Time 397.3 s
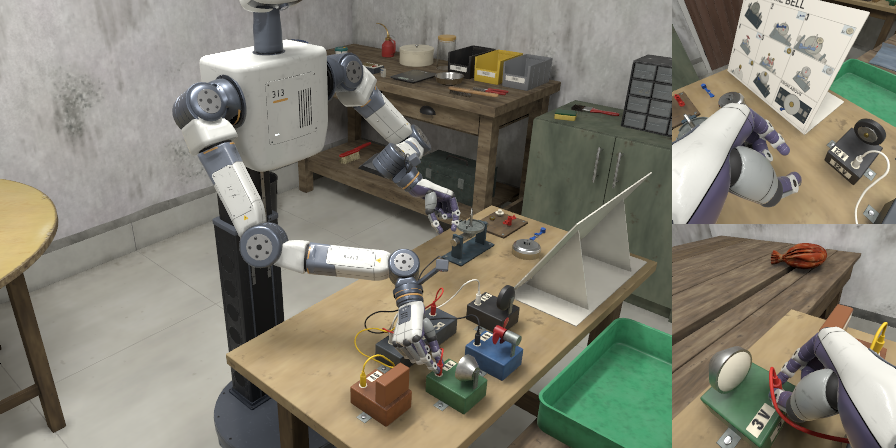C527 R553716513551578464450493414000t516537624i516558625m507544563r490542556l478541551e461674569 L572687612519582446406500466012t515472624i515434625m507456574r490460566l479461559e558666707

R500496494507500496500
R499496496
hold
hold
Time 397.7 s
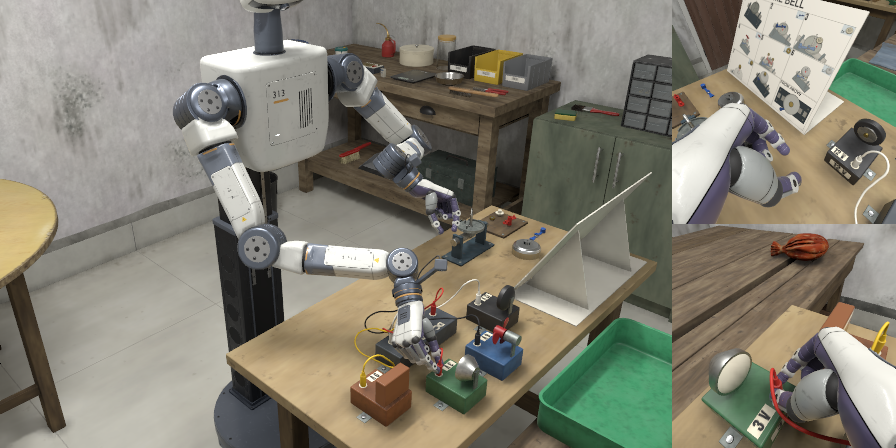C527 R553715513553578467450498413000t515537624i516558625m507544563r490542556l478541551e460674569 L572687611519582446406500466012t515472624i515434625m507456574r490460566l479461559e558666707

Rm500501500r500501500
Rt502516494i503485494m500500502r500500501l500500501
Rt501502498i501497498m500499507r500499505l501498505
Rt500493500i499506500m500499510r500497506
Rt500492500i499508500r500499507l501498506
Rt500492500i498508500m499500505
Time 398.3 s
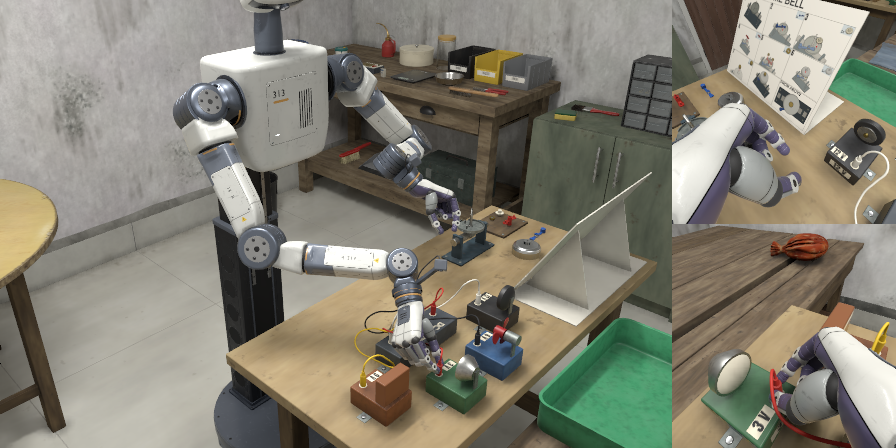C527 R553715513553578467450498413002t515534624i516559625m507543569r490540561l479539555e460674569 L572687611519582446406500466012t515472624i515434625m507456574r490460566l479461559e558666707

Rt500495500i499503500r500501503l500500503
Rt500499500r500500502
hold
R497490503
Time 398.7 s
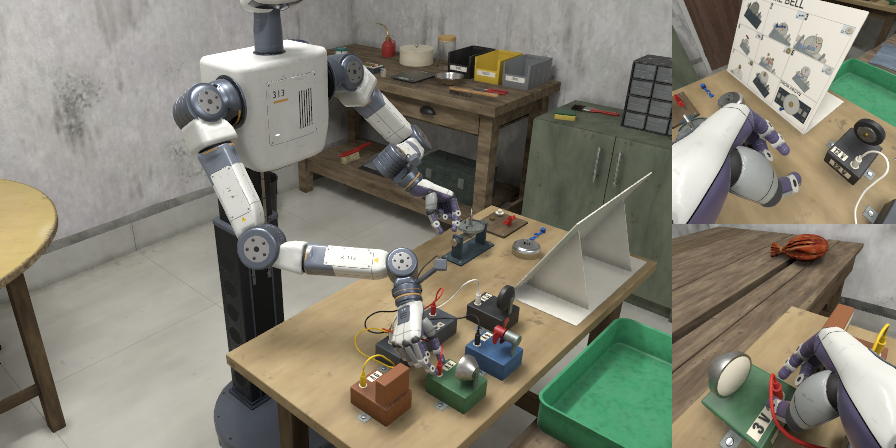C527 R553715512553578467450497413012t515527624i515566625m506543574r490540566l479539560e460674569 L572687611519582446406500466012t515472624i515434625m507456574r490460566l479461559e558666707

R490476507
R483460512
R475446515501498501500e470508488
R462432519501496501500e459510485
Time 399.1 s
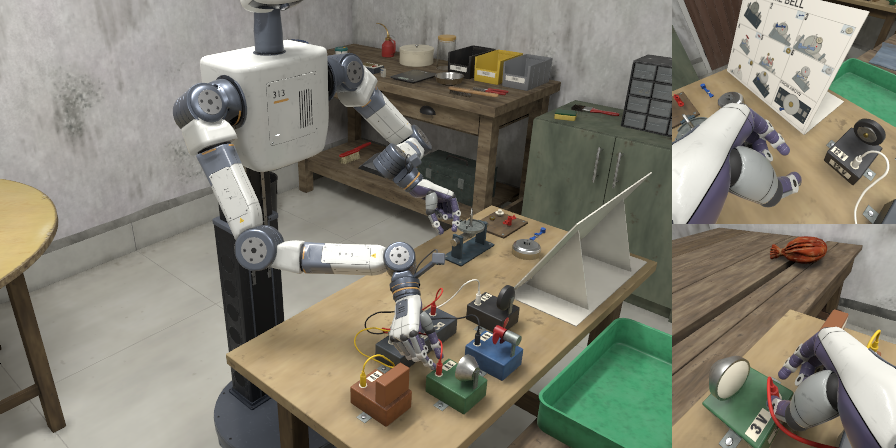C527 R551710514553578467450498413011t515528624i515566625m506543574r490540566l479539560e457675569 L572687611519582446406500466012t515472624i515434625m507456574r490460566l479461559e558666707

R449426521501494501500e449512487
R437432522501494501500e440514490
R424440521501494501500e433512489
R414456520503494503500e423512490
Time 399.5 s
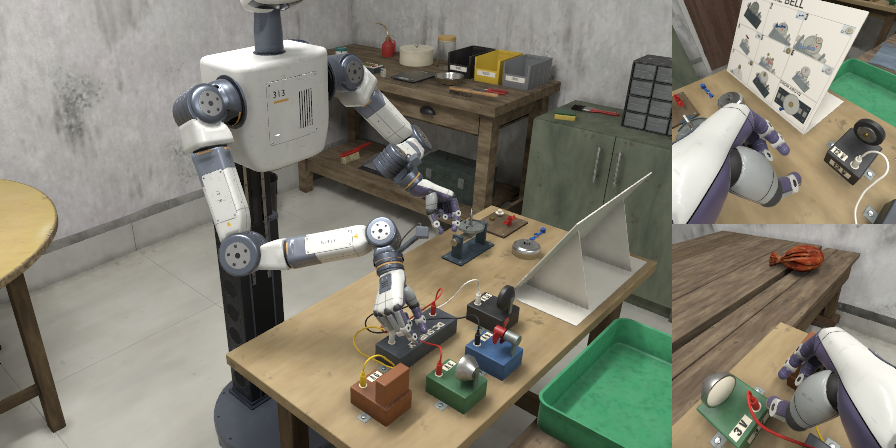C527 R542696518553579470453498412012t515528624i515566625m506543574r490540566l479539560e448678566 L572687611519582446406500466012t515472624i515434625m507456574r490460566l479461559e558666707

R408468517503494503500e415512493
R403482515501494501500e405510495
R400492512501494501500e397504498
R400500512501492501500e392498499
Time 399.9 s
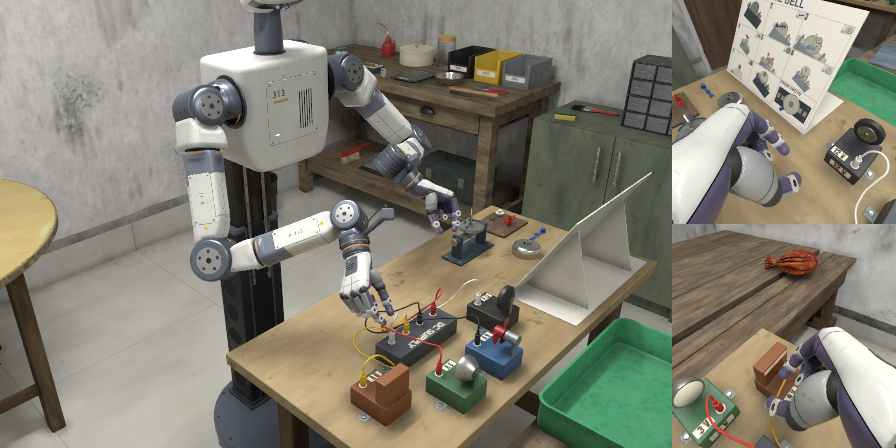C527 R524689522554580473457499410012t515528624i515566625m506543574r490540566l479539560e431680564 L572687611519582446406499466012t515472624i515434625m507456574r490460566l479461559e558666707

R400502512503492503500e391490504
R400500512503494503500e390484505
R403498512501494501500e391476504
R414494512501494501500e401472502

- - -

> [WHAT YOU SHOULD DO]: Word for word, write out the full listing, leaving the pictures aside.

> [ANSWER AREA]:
Time 397.3 s
C527 R553716513551578464450493414000t516537624i516558625m507544563r490542556l478541551e461674569 L572687612519582446406500466012t515472624i515434625m507456574r490460566l479461559e558666707

R500496494507500496500
R499496496
hold
hold
Time 397.7 s
C527 R553715513553578467450498413000t515537624i516558625m507544563r490542556l478541551e460674569 L572687611519582446406500466012t515472624i515434625m507456574r490460566l479461559e558666707

Rm500501500r500501500
Rt502516494i503485494m500500502r500500501l500500501
Rt501502498i501497498m500499507r500499505l501498505
Rt500493500i499506500m500499510r500497506
Rt500492500i499508500r500499507l501498506
Rt500492500i498508500m499500505
Time 398.3 s
C527 R553715513553578467450498413002t515534624i516559625m507543569r490540561l479539555e460674569 L572687611519582446406500466012t515472624i515434625m507456574r490460566l479461559e558666707

Rt500495500i499503500r500501503l500500503
Rt500499500r500500502
hold
R497490503
Time 398.7 s
C527 R553715512553578467450497413012t515527624i515566625m506543574r490540566l479539560e460674569 L572687611519582446406500466012t515472624i515434625m507456574r490460566l479461559e558666707

R490476507
R483460512
R475446515501498501500e470508488
R462432519501496501500e459510485
Time 399.1 s
C527 R551710514553578467450498413011t515528624i515566625m506543574r490540566l479539560e457675569 L572687611519582446406500466012t515472624i515434625m507456574r490460566l479461559e558666707

R449426521501494501500e449512487
R437432522501494501500e440514490
R424440521501494501500e433512489
R414456520503494503500e423512490
Time 399.5 s
C527 R542696518553579470453498412012t515528624i515566625m506543574r490540566l479539560e448678566 L572687611519582446406500466012t515472624i515434625m507456574r490460566l479461559e558666707

R408468517503494503500e415512493
R403482515501494501500e405510495
R400492512501494501500e397504498
R400500512501492501500e392498499
Time 399.9 s
C527 R524689522554580473457499410012t515528624i515566625m506543574r490540566l479539560e431680564 L572687611519582446406499466012t515472624i515434625m507456574r490460566l479461559e558666707

R400502512503492503500e391490504
R400500512503494503500e390484505
R403498512501494501500e391476504
R414494512501494501500e401472502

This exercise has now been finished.